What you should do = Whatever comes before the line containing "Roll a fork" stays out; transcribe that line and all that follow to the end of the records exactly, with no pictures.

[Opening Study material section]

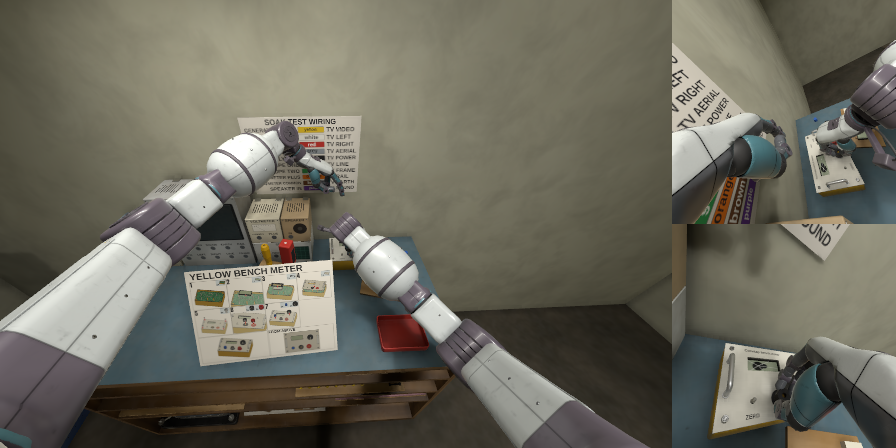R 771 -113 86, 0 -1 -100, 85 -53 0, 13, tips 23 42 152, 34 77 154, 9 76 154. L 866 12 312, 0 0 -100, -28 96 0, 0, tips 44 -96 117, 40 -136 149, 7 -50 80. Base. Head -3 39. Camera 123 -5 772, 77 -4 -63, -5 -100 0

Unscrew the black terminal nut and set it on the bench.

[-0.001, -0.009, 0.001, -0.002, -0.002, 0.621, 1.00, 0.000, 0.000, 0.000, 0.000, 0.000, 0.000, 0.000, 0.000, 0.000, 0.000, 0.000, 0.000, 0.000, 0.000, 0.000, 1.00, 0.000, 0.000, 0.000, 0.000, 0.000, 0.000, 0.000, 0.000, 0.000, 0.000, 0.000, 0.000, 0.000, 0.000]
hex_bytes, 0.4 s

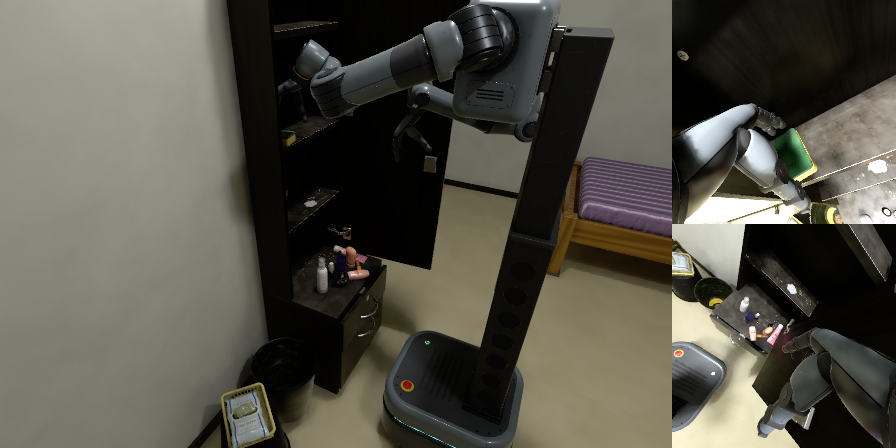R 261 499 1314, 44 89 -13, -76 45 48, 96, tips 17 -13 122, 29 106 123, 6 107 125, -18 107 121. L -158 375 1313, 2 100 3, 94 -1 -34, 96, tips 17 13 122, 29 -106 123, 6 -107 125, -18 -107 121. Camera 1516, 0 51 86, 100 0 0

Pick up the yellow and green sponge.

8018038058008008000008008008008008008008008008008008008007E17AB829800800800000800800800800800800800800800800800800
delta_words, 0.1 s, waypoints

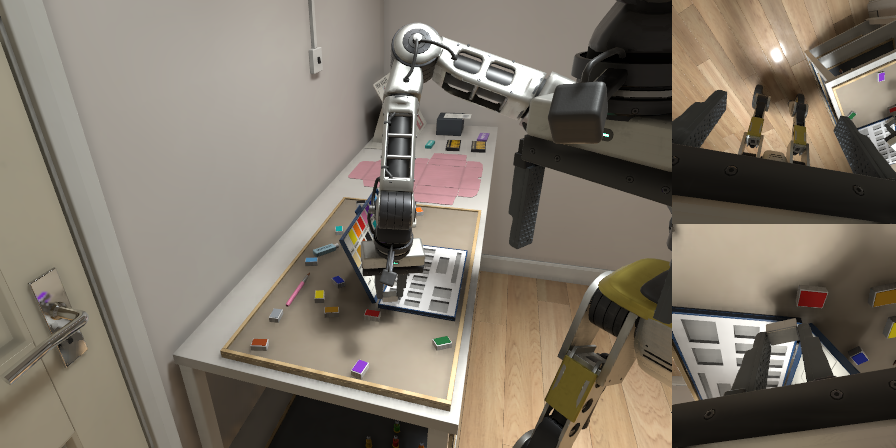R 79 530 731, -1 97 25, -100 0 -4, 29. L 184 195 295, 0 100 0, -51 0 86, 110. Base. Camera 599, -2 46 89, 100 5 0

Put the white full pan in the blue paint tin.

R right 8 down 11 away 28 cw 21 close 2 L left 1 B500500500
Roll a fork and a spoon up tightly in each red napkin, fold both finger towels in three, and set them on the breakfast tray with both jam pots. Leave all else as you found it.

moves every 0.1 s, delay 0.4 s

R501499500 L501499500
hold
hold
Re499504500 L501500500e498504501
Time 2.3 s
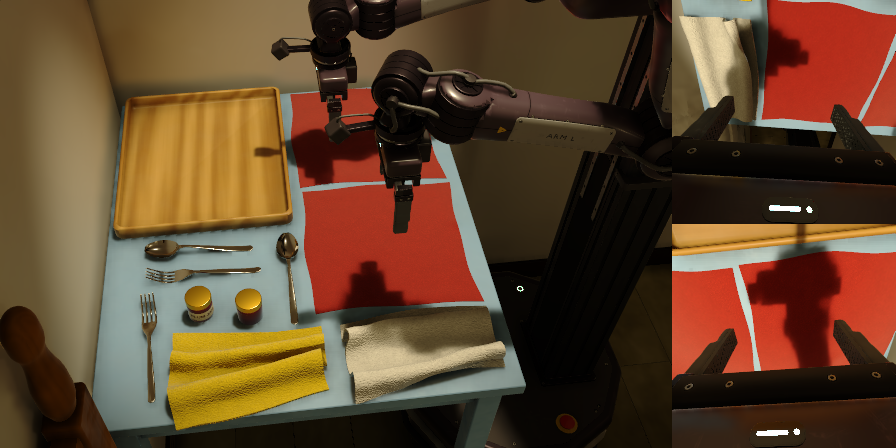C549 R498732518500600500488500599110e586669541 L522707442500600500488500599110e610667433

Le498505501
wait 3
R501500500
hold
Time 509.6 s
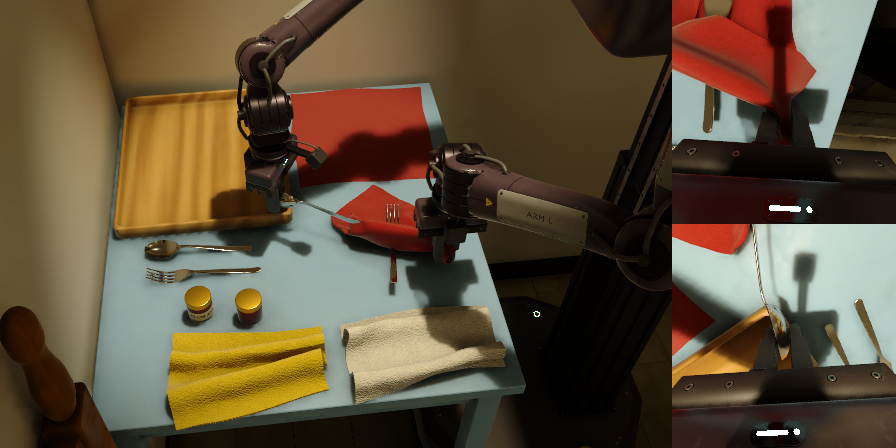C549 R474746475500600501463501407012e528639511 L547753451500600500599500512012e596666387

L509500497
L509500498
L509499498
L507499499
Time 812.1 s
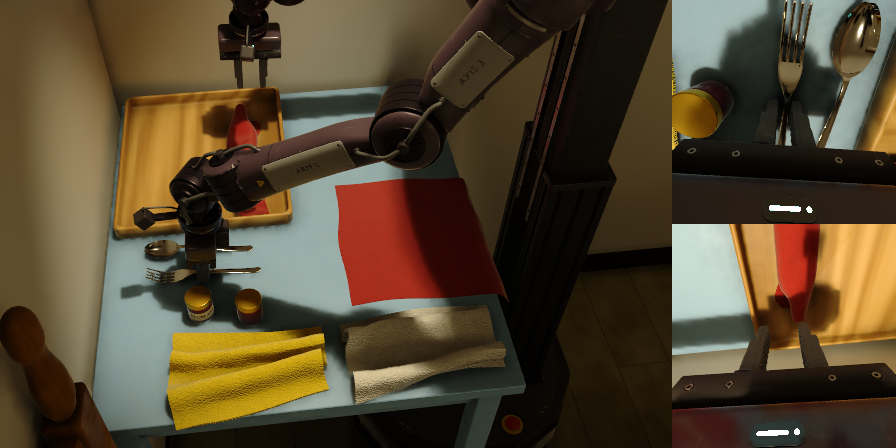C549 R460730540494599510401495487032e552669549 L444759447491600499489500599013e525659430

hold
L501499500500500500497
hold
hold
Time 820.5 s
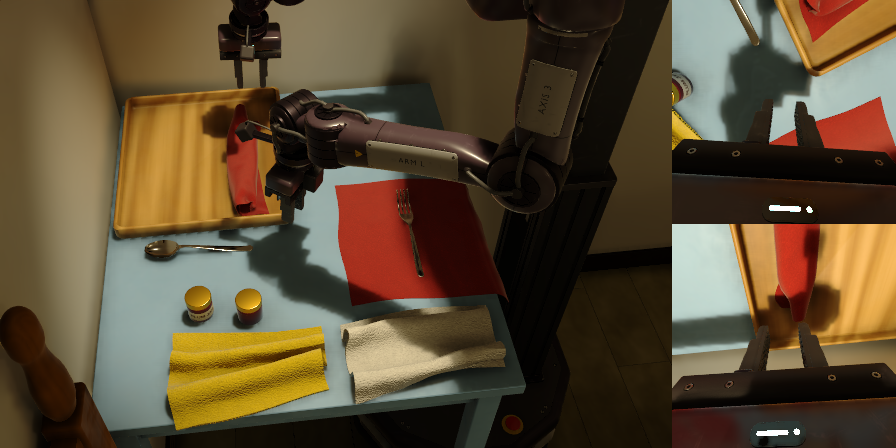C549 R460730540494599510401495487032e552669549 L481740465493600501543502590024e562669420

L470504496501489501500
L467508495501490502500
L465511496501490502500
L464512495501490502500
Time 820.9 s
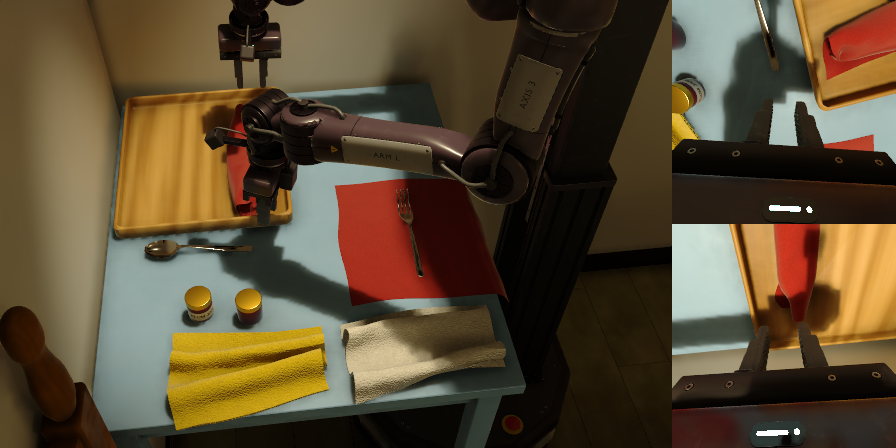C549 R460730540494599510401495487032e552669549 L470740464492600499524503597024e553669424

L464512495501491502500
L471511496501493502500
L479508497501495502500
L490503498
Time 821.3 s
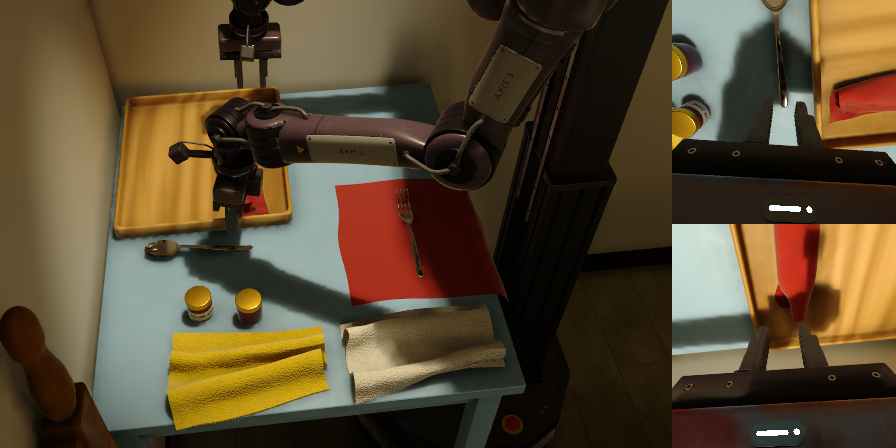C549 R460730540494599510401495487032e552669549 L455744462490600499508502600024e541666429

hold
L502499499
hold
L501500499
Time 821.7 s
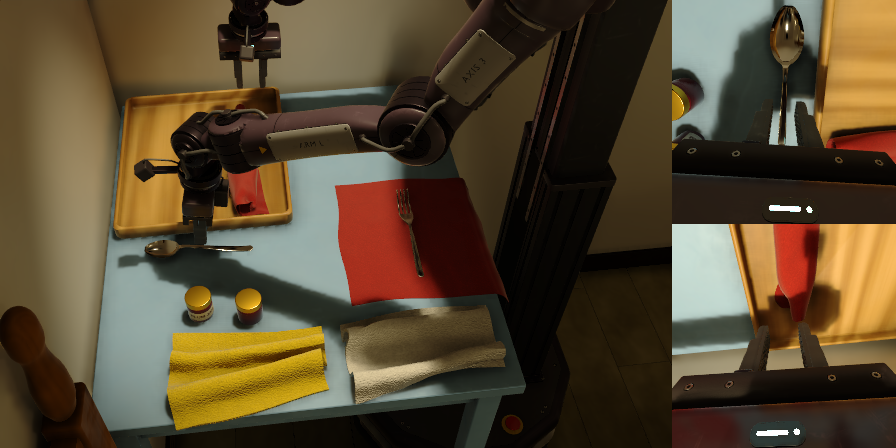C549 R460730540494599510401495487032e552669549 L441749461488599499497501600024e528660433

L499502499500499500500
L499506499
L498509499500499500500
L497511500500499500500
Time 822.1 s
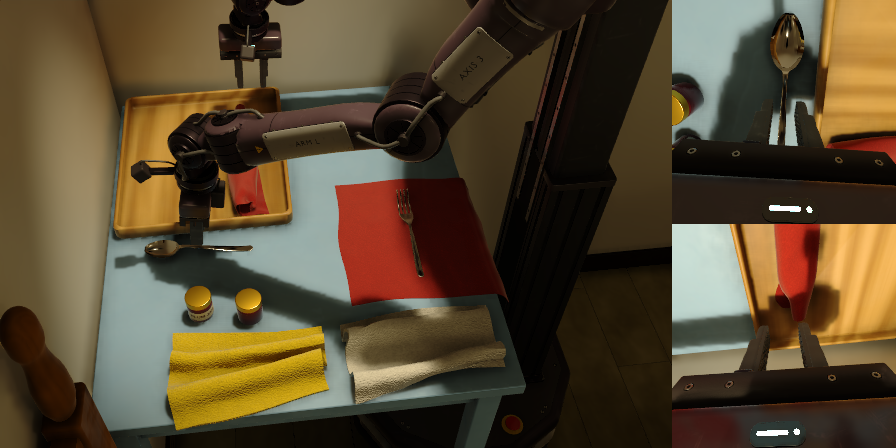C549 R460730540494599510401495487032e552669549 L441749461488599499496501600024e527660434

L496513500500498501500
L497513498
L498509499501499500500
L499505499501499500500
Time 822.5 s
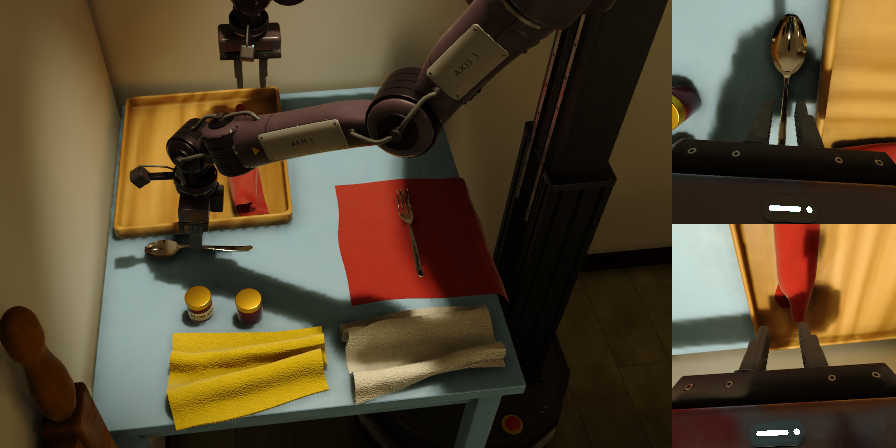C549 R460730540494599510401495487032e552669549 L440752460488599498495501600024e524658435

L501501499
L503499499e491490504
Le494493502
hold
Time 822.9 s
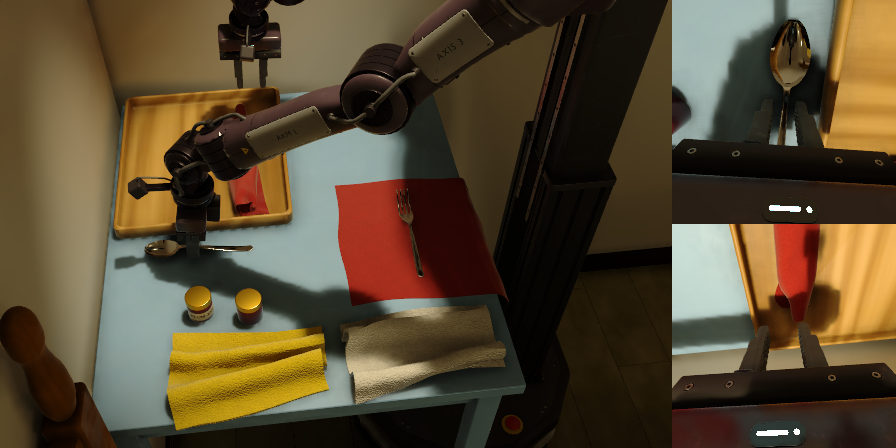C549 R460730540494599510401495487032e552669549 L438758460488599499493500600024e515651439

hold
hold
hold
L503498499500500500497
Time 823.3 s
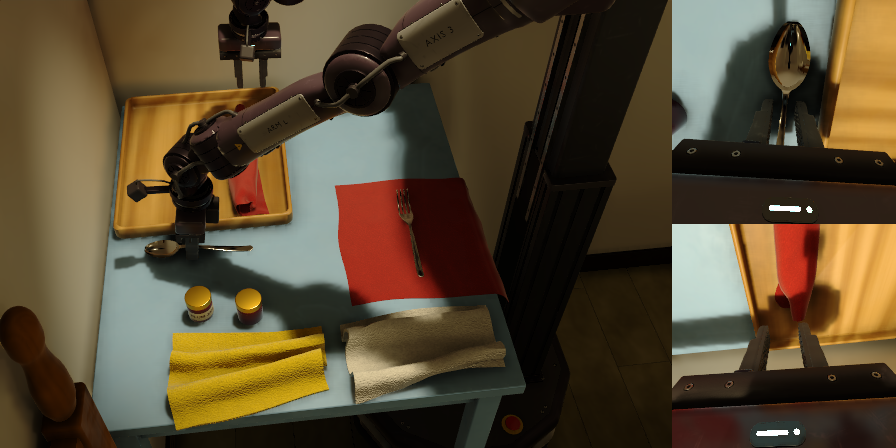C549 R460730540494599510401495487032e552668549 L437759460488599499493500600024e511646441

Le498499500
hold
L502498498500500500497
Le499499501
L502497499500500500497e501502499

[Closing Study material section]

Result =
Roll a fork and a spoon up tightly in each red napkin, fold both finger towels in three, and set them on the breakfast tray with both jam pots. Leave all else as you found it.

moves every 0.1 s, delay 0.4 s

R501499500 L501499500
hold
hold
Re499504500 L501500500e498504501
Time 2.3 s
C549 R498732518500600500488500599110e586669541 L522707442500600500488500599110e610667433

Le498505501
wait 3
R501500500
hold
Time 509.6 s
C549 R474746475500600501463501407012e528639511 L547753451500600500599500512012e596666387

L509500497
L509500498
L509499498
L507499499
Time 812.1 s
C549 R460730540494599510401495487032e552669549 L444759447491600499489500599013e525659430

hold
L501499500500500500497
hold
hold
Time 820.5 s
C549 R460730540494599510401495487032e552669549 L481740465493600501543502590024e562669420

L470504496501489501500
L467508495501490502500
L465511496501490502500
L464512495501490502500
Time 820.9 s
C549 R460730540494599510401495487032e552669549 L470740464492600499524503597024e553669424

L464512495501491502500
L471511496501493502500
L479508497501495502500
L490503498
Time 821.3 s
C549 R460730540494599510401495487032e552669549 L455744462490600499508502600024e541666429

hold
L502499499
hold
L501500499
Time 821.7 s
C549 R460730540494599510401495487032e552669549 L441749461488599499497501600024e528660433

L499502499500499500500
L499506499
L498509499500499500500
L497511500500499500500
Time 822.1 s
C549 R460730540494599510401495487032e552669549 L441749461488599499496501600024e527660434

L496513500500498501500
L497513498
L498509499501499500500
L499505499501499500500
Time 822.5 s
C549 R460730540494599510401495487032e552669549 L440752460488599498495501600024e524658435

L501501499
L503499499e491490504
Le494493502
hold
Time 822.9 s
C549 R460730540494599510401495487032e552669549 L438758460488599499493500600024e515651439

hold
hold
hold
L503498499500500500497
Time 823.3 s
C549 R460730540494599510401495487032e552668549 L437759460488599499493500600024e511646441

Le498499500
hold
L502498498500500500497
Le499499501
L502497499500500500497e501502499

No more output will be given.